Auch Ingrid Kreß räumt ihre „Glanzstücke der Erinnerung“ aus: eine Kurbel, eine Schere, ein Einfädler und alte Fotos aus dem Kollegenkreis. „Wir waren eine Art Familie bei Glanzstoff“, kommentiert sie lächelnd die alten Bilder. Gut erinnert sie sich aber auch an harte Arbeit und anstrengenden Schichtdienst. „Frauen waren meist ungelernte Kräfte. Nach sechs Wochen Anlernzeit galt es, immer schneller zu werden“, erklärt sie den Gebrauch von Schere und Kurbel.

„Ich persönlich bin das Glanzstück der Erinnerung“, lacht Georg Chilitis. Als Zehnjähriger ist der Grieche seinem Vater, der in Oberbruch arbeitete, mit der Familie nach Deutschland gefolgt. „Stellt euch vor, ich sprach kein Wort Deutsch!“ 1978 wurde er von seinem Arbeitgeber, der Firma Elteba, für zwei Jahre an die Glanzstoffwerke „ausgeliehen, um Zeichnungen für Elektrotechnik anzufertigen – mit Tusche.“ Lebhaft erzählt er, wie stolz sein Vater war, wenn er „im weißen Kittel“, der das technische Personal von den Produktionsmitarbeitern, die blaue Kittel trugen, unterschied, durch die Hallen ging.

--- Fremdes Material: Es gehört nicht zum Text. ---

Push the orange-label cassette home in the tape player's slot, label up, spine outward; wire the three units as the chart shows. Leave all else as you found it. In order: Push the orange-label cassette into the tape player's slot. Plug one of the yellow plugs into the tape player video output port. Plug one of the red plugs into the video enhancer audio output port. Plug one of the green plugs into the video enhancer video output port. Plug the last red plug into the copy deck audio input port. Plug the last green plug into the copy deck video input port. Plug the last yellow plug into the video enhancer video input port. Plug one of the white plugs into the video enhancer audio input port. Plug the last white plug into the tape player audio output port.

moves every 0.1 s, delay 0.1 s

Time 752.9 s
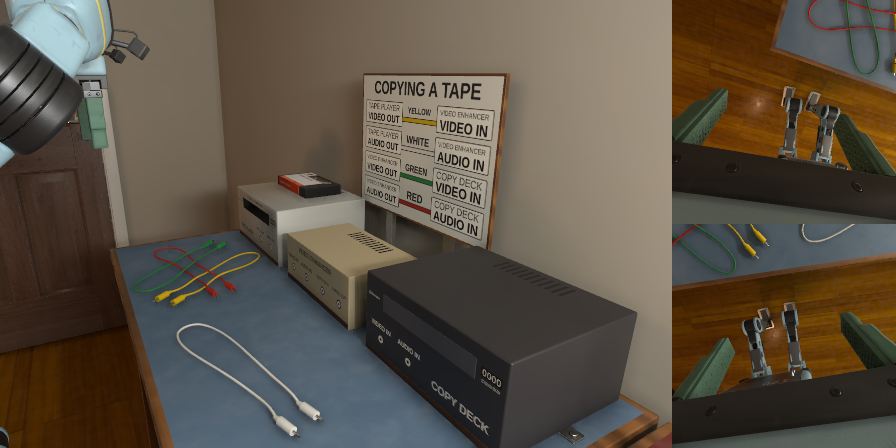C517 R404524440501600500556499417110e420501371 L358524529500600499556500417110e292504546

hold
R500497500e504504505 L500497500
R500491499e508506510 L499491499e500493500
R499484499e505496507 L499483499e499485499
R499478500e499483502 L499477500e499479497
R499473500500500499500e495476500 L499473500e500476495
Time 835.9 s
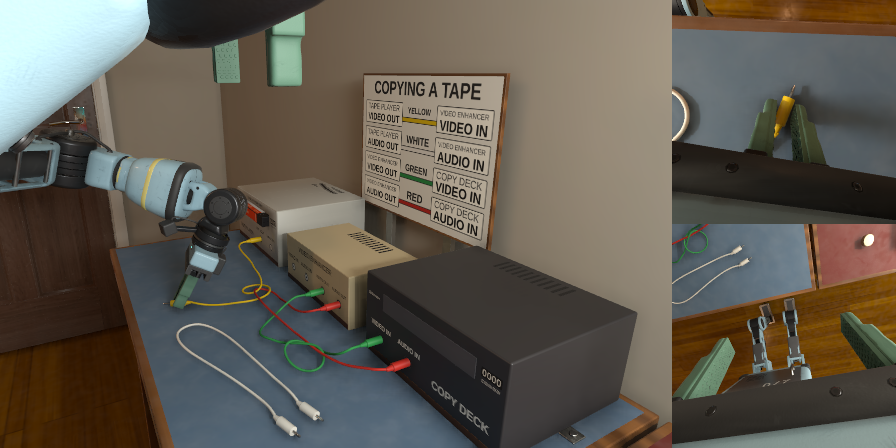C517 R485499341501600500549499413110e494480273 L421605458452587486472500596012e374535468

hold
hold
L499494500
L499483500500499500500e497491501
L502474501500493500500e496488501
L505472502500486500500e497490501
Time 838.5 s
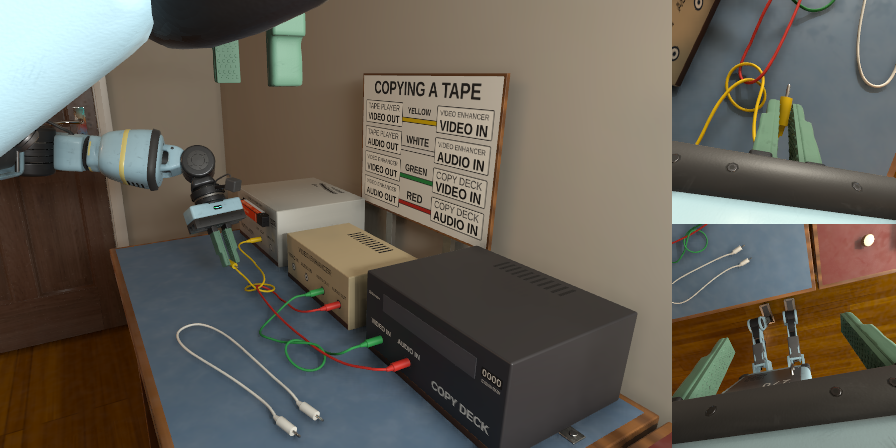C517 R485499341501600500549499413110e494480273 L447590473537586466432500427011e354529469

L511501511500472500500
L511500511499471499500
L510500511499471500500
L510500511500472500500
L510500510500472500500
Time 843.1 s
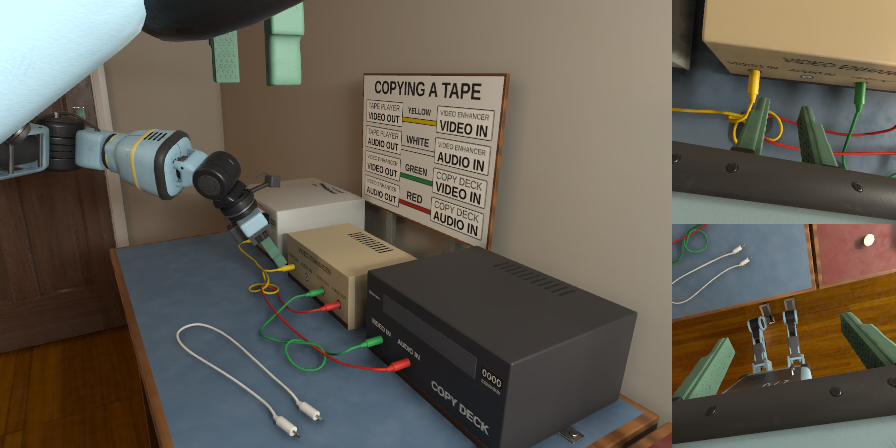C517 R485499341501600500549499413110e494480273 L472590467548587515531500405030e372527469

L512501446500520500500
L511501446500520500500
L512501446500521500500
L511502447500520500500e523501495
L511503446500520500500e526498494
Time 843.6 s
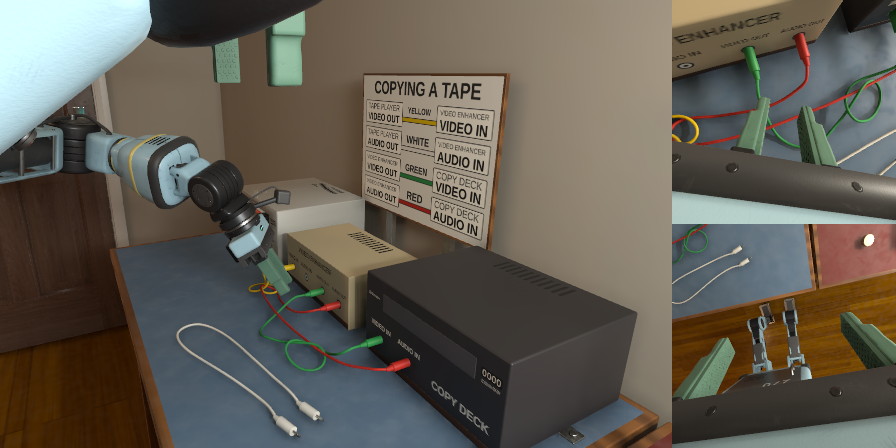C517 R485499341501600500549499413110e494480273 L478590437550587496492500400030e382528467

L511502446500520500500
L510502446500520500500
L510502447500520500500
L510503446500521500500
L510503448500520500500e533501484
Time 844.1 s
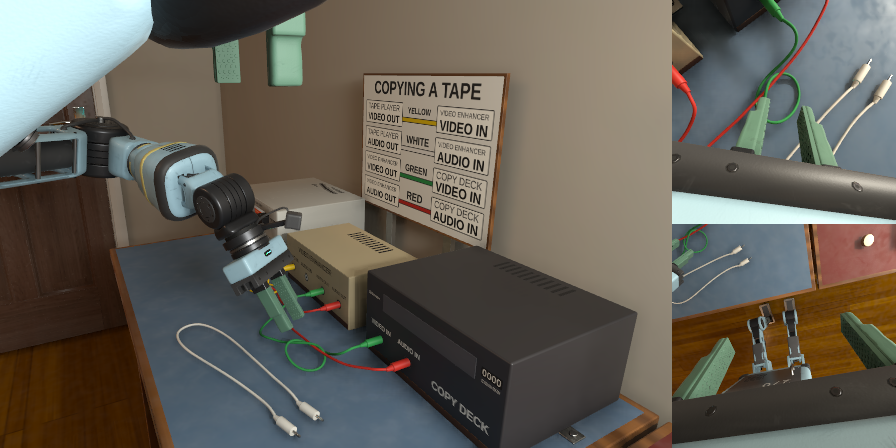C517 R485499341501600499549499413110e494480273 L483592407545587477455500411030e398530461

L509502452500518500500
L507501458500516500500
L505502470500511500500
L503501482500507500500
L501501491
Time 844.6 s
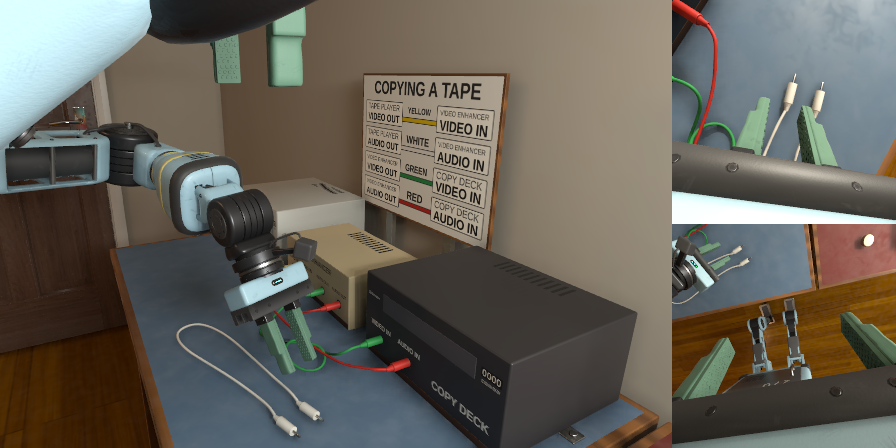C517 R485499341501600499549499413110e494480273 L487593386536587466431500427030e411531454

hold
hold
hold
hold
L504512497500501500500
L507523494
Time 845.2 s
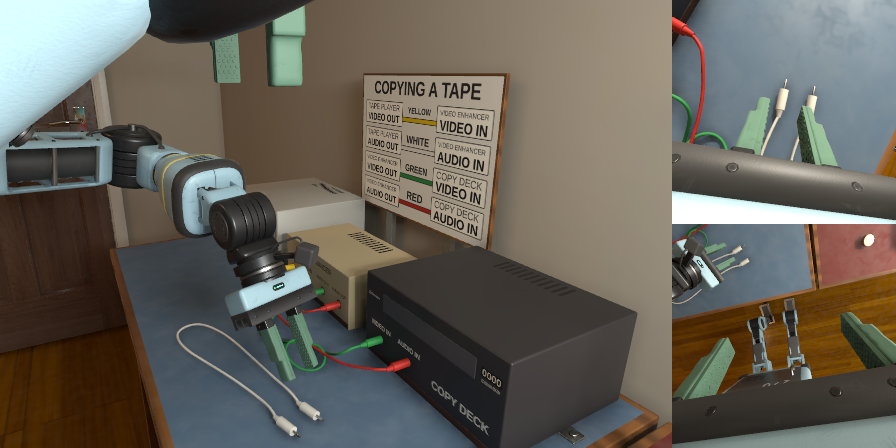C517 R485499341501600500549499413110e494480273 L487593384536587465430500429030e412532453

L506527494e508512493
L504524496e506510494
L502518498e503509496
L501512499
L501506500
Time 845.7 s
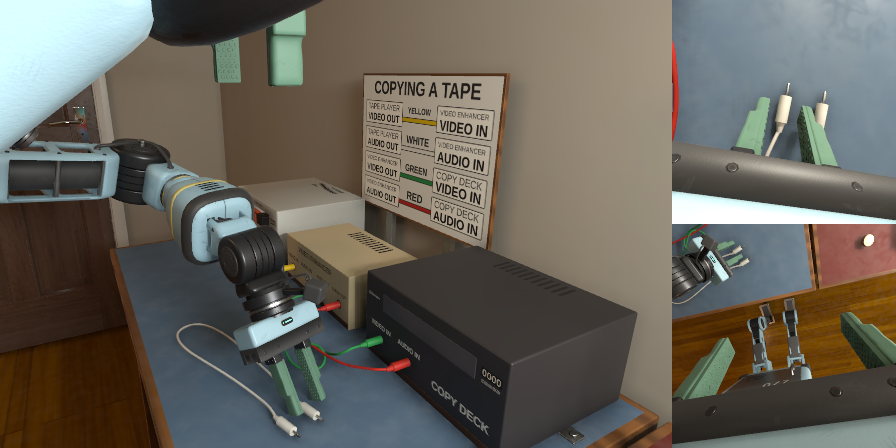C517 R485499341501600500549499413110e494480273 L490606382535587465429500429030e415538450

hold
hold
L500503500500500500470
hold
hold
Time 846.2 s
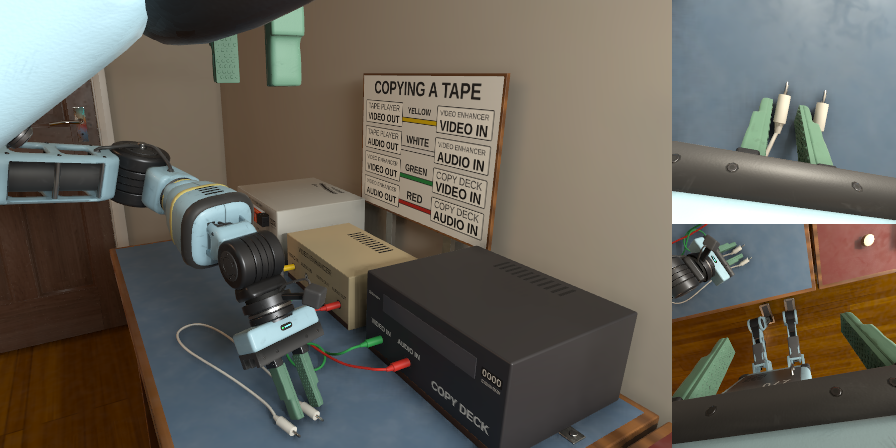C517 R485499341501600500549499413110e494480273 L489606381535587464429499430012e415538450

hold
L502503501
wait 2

„Wir haben immer etwas Besonderes gekocht, wenn die Gastarbeiter ankamen“, nimmt Hiltrud Lehnen den Faden zum Thema Gastarbeiter auf. Fast 40 Jahre lang war die Küche der Glanzstoffwerke ihr Einsatzort. Zufrieden blickt sie auf die Jahre zurück: „Ich habe immer gerne gearbeitet.“

Eifrig haben die Projektwochen-Teilnehmer fotografiert, gefilmt, dokumentiert. Interessierte Nachfragen beweisen, wie spannend das Thema für die Jugendlichen ist. Die Erzählungen der Zeitzeugen lassen sie tief eintauchen in die vergangene Zeit, machen Zusammenhänge verständlich, lenken den Blick über das Alltagsgeschehen und die Historie des Industriestandortes.

Und weil auch der Spaß nicht zu kurz kommen sollte, wurde auch gemeinsam gekocht – an diesem Tag Gemüsesuppe mit Würstchen. Aber auch griechische und portugiesische Spezialitäten standen während der Aktion auf dem Speiseplan. Die ersten Gastarbeiter Oberbruchs kamen schließlich aus Griechenland und Portugal.